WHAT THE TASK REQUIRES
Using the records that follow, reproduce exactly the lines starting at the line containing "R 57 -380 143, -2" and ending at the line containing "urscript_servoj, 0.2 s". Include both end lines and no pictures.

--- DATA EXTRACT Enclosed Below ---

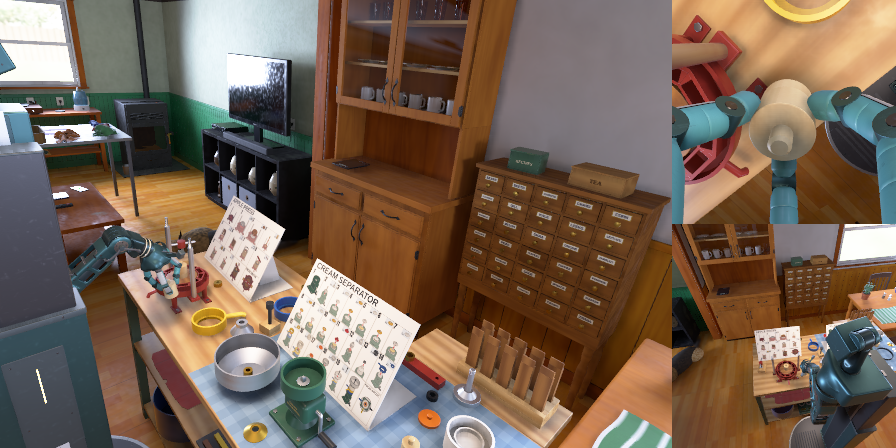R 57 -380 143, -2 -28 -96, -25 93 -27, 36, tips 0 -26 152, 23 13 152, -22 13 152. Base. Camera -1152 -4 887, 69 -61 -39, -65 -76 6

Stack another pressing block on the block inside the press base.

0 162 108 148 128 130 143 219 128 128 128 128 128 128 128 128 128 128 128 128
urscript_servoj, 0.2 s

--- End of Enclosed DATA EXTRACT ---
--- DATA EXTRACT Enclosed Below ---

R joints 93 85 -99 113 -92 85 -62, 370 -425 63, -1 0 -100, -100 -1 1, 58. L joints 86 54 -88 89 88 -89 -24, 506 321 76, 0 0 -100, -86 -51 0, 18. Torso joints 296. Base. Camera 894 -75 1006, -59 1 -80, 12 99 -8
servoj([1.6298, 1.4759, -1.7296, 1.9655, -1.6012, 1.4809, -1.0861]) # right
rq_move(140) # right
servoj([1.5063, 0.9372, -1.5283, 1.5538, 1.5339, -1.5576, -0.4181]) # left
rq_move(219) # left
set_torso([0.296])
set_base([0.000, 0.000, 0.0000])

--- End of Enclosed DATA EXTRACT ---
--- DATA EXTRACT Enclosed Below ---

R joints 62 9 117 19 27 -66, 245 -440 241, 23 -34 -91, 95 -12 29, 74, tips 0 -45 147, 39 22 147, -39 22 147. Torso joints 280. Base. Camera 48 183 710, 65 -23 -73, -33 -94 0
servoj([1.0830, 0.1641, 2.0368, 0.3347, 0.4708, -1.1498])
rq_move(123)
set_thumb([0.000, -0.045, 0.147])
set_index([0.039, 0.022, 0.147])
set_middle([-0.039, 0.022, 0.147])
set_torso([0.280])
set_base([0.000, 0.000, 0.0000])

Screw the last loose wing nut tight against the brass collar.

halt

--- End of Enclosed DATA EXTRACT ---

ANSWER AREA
R 57 -380 143, -2 -28 -96, -25 93 -27, 36, tips 0 -26 152, 23 13 152, -22 13 152. Base. Camera -1152 -4 887, 69 -61 -39, -65 -76 6

Stack another pressing block on the block inside the press base.

0 162 108 148 128 130 143 219 128 128 128 128 128 128 128 128 128 128 128 128
urscript_servoj, 0.2 s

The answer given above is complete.